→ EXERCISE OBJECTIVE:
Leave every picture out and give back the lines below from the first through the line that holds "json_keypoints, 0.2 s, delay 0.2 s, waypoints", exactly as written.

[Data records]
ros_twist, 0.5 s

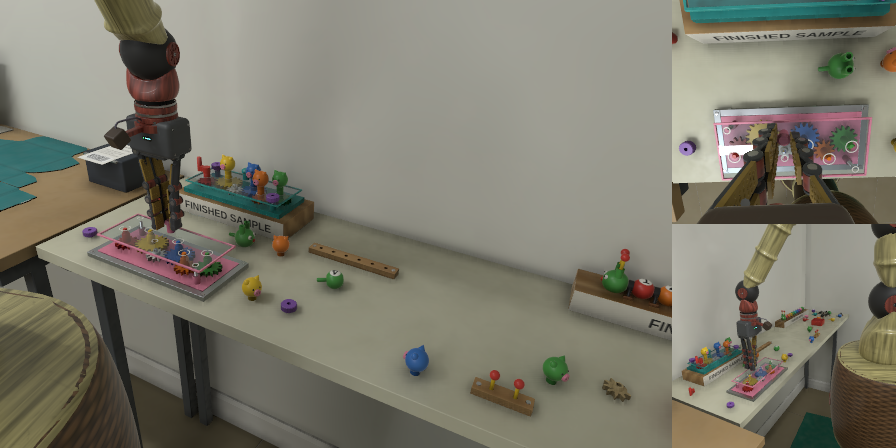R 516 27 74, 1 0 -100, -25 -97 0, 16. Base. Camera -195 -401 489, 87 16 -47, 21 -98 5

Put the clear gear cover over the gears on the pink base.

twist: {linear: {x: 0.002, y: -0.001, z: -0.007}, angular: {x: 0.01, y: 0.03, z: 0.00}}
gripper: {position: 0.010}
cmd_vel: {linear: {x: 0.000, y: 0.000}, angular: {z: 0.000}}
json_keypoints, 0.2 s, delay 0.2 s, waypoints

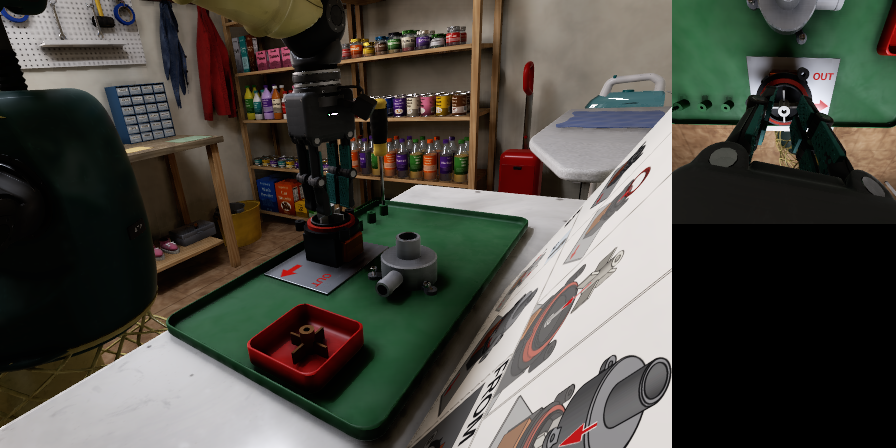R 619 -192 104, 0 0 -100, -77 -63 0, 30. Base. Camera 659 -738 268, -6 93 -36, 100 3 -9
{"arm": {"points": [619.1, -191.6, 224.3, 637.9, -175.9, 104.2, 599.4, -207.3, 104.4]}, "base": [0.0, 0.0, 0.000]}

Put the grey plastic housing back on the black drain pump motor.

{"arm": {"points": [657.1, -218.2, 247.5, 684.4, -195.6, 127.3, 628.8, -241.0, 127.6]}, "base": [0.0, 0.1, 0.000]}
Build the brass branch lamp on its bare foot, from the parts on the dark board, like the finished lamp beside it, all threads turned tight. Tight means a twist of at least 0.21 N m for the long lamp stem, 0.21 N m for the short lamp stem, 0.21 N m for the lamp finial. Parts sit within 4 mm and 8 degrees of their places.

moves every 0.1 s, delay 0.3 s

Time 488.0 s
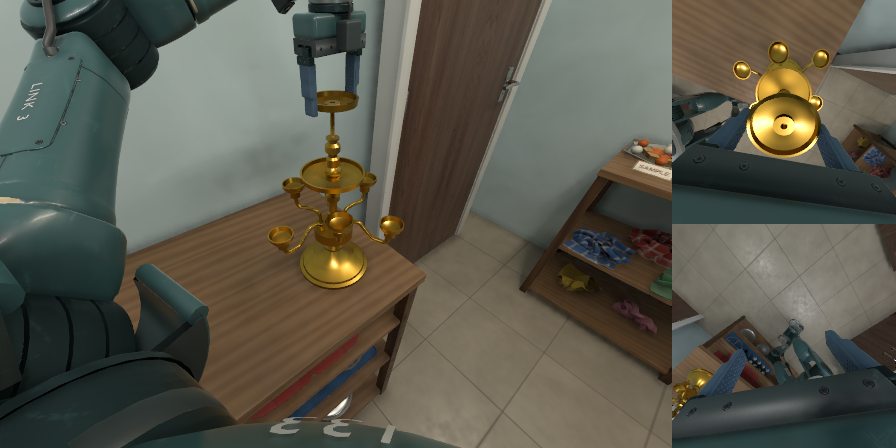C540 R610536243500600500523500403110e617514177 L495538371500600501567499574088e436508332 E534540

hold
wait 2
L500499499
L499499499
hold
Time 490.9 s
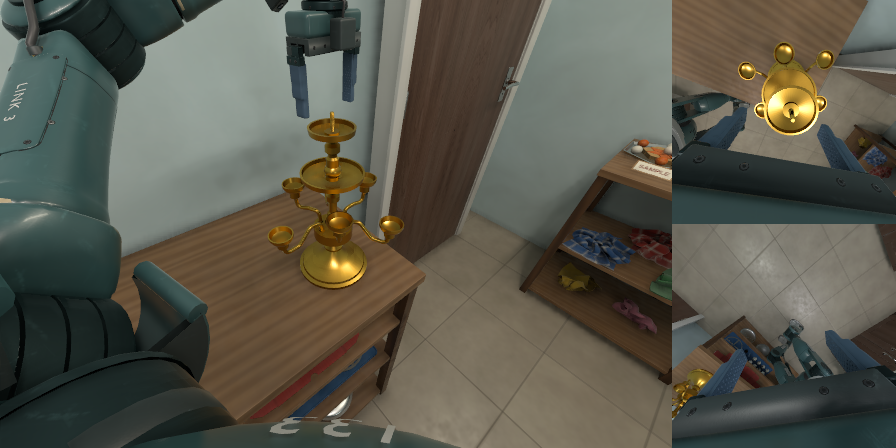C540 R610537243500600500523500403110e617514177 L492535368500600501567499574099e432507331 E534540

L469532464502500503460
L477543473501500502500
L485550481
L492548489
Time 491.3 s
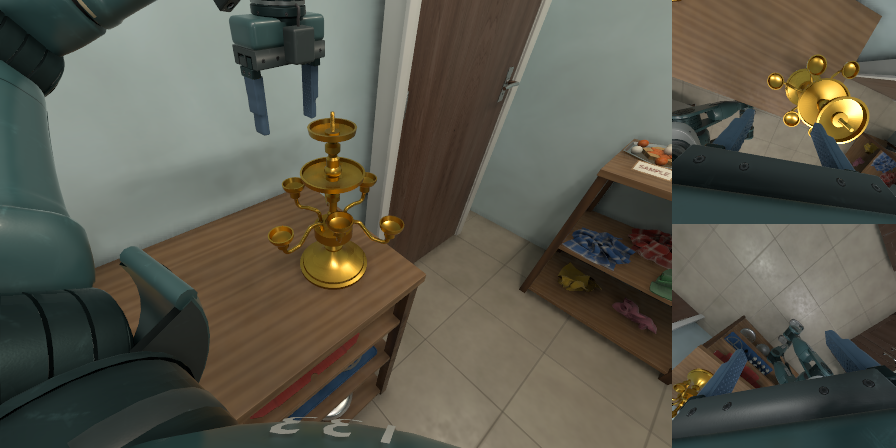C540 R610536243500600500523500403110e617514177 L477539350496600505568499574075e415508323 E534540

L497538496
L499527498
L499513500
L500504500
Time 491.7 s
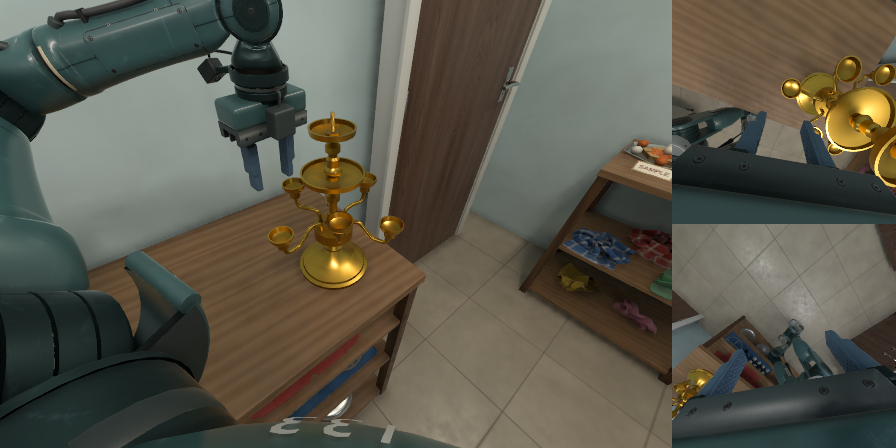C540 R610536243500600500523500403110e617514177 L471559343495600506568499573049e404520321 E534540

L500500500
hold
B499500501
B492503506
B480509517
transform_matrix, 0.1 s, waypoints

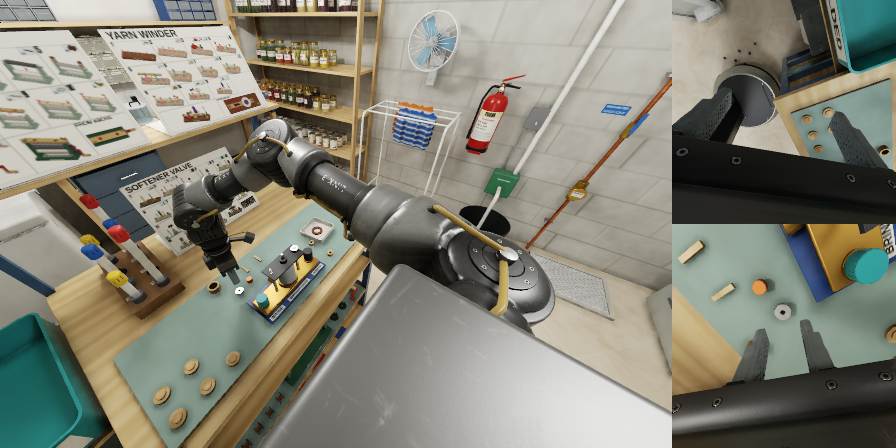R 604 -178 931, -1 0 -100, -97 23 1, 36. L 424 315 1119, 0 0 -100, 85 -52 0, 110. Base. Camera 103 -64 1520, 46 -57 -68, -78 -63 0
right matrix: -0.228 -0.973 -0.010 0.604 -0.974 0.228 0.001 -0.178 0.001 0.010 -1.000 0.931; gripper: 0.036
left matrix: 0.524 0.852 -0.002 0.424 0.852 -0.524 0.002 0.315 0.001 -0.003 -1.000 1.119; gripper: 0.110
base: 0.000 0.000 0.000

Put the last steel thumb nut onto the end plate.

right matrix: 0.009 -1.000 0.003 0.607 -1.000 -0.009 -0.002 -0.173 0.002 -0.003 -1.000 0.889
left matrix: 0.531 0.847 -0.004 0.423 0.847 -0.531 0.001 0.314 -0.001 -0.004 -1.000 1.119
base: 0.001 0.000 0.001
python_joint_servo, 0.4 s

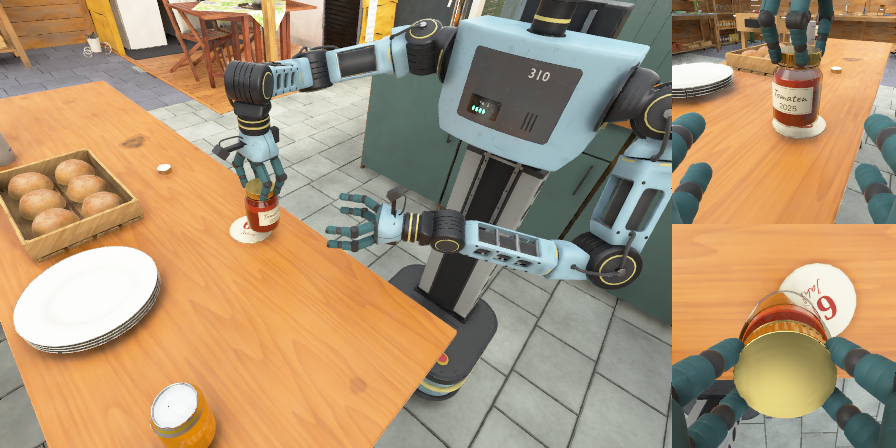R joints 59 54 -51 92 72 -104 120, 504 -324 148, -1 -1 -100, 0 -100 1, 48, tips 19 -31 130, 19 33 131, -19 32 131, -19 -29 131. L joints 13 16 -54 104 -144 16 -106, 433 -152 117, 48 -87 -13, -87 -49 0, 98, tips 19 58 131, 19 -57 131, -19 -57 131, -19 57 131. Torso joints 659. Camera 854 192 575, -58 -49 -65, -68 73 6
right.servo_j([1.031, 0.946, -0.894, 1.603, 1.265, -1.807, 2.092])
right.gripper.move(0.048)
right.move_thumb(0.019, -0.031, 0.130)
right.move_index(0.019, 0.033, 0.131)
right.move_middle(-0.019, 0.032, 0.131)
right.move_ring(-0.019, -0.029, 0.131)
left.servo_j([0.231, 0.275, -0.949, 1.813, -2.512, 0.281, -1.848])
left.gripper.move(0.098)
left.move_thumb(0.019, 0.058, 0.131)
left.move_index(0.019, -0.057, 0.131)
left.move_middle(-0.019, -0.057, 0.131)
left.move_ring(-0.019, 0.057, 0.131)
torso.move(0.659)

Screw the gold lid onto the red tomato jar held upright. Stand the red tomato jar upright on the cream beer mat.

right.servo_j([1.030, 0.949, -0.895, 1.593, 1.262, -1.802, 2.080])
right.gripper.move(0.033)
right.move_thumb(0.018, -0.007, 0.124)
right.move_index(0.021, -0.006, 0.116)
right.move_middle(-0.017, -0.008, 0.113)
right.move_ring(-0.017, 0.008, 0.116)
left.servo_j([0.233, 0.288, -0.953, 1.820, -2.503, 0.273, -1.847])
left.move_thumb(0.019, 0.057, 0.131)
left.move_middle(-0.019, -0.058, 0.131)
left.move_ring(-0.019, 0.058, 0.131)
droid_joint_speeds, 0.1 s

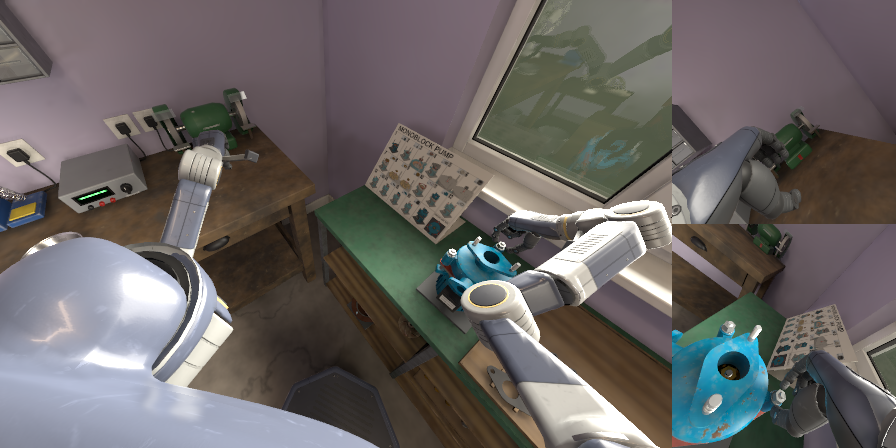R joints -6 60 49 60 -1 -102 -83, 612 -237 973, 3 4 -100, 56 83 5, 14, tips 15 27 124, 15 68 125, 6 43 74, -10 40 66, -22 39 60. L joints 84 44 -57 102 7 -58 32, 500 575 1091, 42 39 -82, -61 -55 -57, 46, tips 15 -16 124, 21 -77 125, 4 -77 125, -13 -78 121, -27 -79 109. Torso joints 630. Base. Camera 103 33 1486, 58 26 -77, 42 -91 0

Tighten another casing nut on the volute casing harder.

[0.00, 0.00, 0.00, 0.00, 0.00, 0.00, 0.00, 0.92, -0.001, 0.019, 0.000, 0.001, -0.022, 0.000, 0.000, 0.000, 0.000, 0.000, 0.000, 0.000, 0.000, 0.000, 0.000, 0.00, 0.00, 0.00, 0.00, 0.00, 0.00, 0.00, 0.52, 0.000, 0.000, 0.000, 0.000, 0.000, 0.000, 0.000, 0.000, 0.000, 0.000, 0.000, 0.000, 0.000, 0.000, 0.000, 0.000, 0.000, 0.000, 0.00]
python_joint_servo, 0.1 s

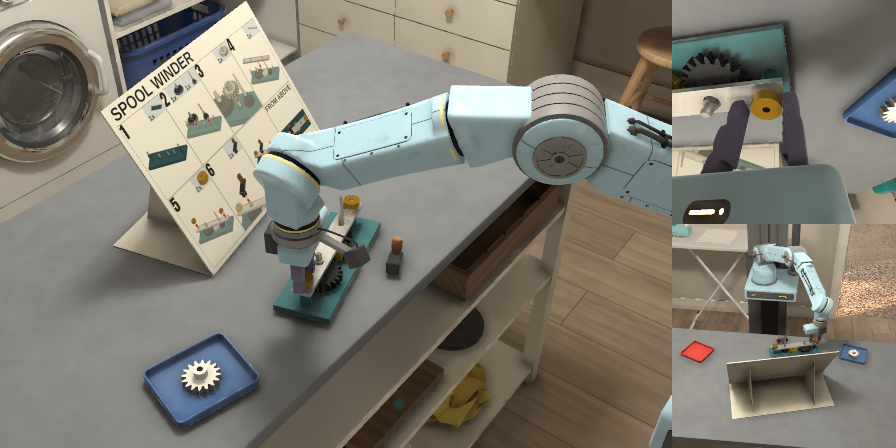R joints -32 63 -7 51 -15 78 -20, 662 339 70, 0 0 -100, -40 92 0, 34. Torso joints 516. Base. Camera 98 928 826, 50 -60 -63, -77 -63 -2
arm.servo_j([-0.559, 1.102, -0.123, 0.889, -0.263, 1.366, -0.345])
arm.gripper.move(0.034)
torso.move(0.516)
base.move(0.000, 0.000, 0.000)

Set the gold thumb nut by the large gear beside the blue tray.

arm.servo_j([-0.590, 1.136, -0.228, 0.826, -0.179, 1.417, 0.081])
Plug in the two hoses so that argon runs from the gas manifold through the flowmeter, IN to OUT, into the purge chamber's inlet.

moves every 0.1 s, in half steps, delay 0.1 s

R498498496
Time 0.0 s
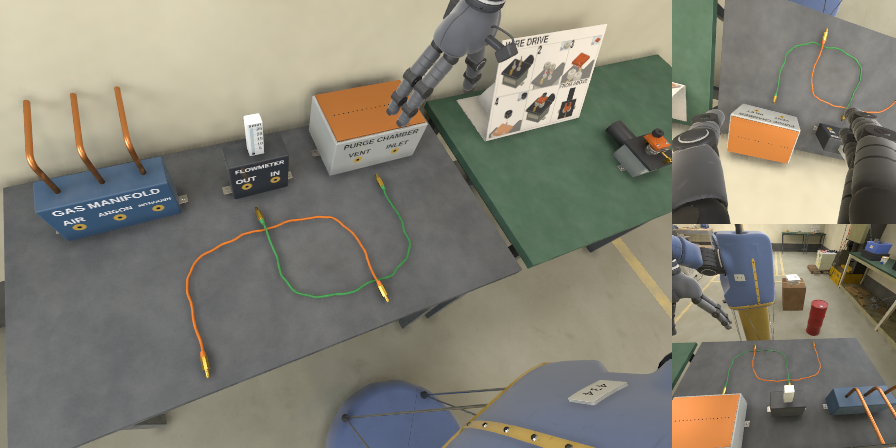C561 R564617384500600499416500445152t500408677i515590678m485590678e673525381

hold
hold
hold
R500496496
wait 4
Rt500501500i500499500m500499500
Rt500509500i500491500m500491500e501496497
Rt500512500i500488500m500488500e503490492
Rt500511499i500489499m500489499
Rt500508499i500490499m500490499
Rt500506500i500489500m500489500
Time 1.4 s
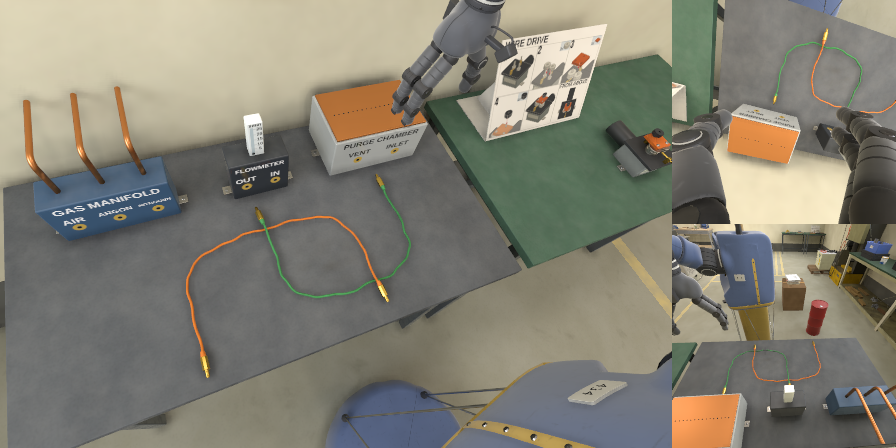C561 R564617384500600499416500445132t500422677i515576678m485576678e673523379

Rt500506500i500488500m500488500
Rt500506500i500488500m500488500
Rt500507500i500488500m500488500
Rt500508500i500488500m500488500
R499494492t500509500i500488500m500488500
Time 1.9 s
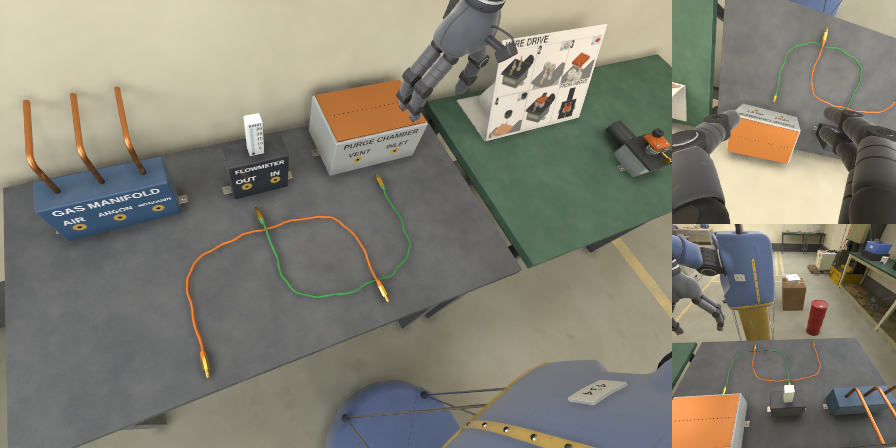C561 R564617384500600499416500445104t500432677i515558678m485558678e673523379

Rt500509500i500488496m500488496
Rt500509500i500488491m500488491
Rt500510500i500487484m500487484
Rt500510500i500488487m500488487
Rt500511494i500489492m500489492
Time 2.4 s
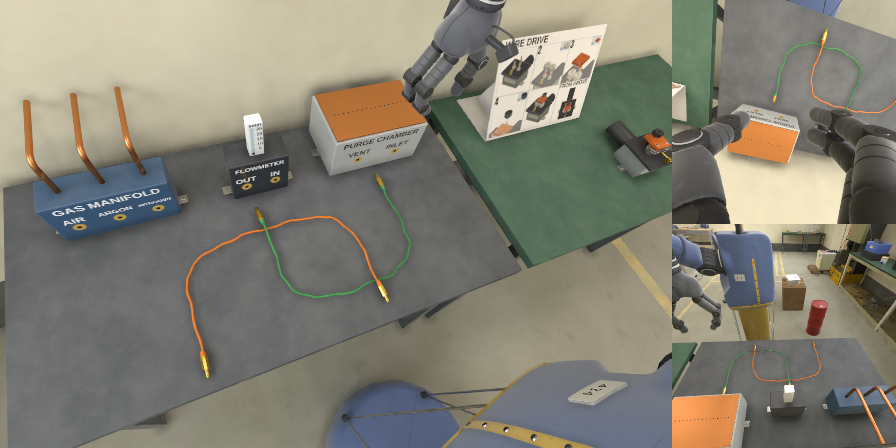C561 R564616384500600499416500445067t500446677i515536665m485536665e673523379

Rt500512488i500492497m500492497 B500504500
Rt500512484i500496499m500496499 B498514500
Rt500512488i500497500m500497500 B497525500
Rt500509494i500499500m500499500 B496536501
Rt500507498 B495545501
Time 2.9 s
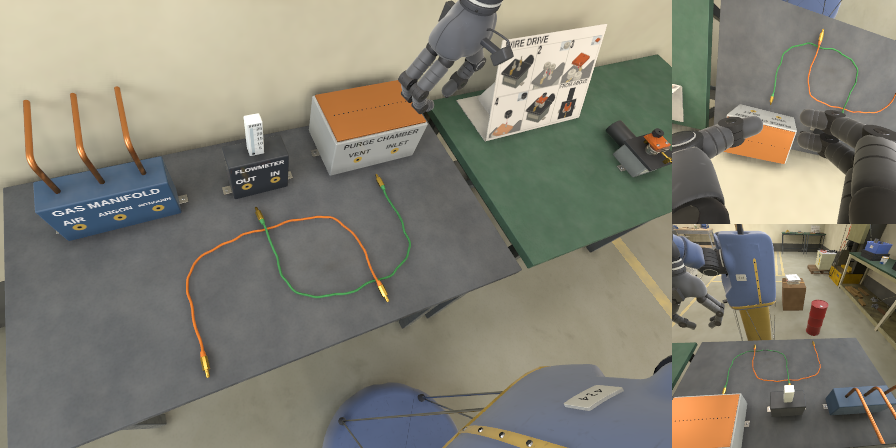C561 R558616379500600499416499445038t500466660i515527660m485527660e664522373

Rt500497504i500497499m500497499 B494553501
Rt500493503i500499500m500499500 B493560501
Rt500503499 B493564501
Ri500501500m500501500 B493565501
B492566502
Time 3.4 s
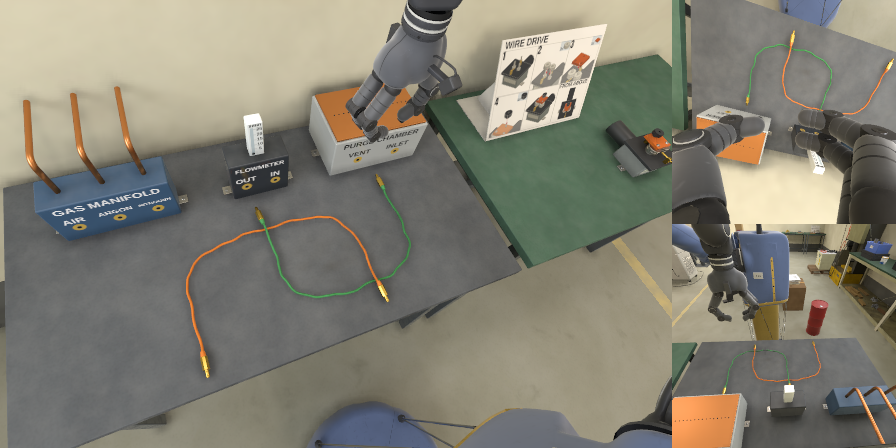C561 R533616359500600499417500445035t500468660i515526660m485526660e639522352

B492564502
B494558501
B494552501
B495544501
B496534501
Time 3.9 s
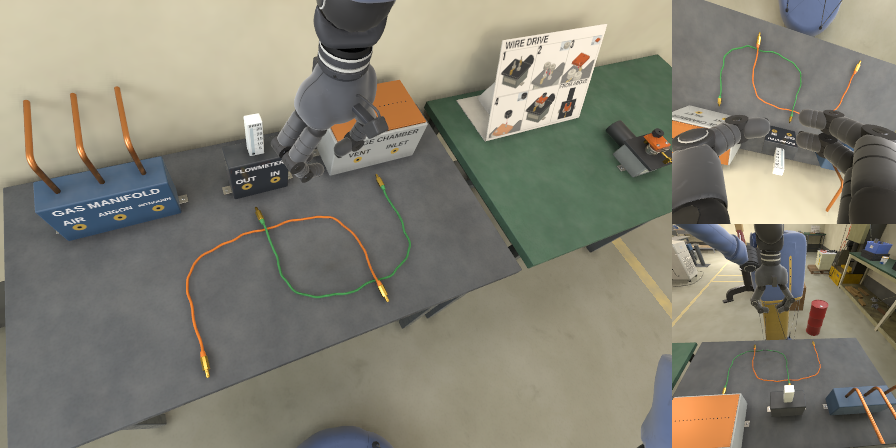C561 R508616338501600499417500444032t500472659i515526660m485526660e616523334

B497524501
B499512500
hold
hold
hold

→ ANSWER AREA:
ros_twist, 0.5 s

R 516 27 74, 1 0 -100, -25 -97 0, 16. Base. Camera -195 -401 489, 87 16 -47, 21 -98 5

Put the clear gear cover over the gears on the pink base.

twist: {linear: {x: 0.002, y: -0.001, z: -0.007}, angular: {x: 0.01, y: 0.03, z: 0.00}}
gripper: {position: 0.010}
cmd_vel: {linear: {x: 0.000, y: 0.000}, angular: {z: 0.000}}
json_keypoints, 0.2 s, delay 0.2 s, waypoints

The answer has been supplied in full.